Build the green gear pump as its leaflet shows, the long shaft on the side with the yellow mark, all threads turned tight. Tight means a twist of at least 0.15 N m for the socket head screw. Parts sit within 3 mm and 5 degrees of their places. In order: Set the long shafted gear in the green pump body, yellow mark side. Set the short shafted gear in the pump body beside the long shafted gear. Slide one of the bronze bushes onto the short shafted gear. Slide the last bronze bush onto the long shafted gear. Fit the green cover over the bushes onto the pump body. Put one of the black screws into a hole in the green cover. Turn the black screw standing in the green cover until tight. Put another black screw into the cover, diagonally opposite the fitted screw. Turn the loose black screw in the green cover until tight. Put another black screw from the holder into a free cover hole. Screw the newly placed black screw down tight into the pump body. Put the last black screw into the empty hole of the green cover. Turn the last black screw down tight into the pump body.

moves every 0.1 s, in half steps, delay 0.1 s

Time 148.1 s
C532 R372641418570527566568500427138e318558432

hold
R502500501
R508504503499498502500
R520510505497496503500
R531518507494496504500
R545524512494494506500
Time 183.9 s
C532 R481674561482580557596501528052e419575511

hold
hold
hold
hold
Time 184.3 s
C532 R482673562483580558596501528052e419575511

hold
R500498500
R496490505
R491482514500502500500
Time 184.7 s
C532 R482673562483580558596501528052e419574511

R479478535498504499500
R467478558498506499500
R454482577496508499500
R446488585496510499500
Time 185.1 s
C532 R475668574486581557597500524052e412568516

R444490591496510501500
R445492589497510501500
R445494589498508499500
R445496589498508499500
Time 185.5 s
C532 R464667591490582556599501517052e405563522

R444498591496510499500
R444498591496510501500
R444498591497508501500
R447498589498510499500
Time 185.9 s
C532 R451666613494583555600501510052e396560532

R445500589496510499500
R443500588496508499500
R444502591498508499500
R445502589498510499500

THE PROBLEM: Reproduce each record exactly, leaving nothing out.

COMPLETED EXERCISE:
Build the green gear pump as its leaflet shows, the long shaft on the side with the yellow mark, all threads turned tight. Tight means a twist of at least 0.15 N m for the socket head screw. Parts sit within 3 mm and 5 degrees of their places. In order: Set the long shafted gear in the green pump body, yellow mark side. Set the short shafted gear in the pump body beside the long shafted gear. Slide one of the bronze bushes onto the short shafted gear. Slide the last bronze bush onto the long shafted gear. Fit the green cover over the bushes onto the pump body. Put one of the black screws into a hole in the green cover. Turn the black screw standing in the green cover until tight. Put another black screw into the cover, diagonally opposite the fitted screw. Turn the loose black screw in the green cover until tight. Put another black screw from the holder into a free cover hole. Screw the newly placed black screw down tight into the pump body. Put the last black screw into the empty hole of the green cover. Turn the last black screw down tight into the pump body.

moves every 0.1 s, in half steps, delay 0.1 s

Time 148.1 s
C532 R372641418570527566568500427138e318558432

hold
R502500501
R508504503499498502500
R520510505497496503500
R531518507494496504500
R545524512494494506500
Time 183.9 s
C532 R481674561482580557596501528052e419575511

hold
hold
hold
hold
Time 184.3 s
C532 R482673562483580558596501528052e419575511

hold
R500498500
R496490505
R491482514500502500500
Time 184.7 s
C532 R482673562483580558596501528052e419574511

R479478535498504499500
R467478558498506499500
R454482577496508499500
R446488585496510499500
Time 185.1 s
C532 R475668574486581557597500524052e412568516

R444490591496510501500
R445492589497510501500
R445494589498508499500
R445496589498508499500
Time 185.5 s
C532 R464667591490582556599501517052e405563522

R444498591496510499500
R444498591496510501500
R444498591497508501500
R447498589498510499500
Time 185.9 s
C532 R451666613494583555600501510052e396560532

R445500589496510499500
R443500588496508499500
R444502591498508499500
R445502589498510499500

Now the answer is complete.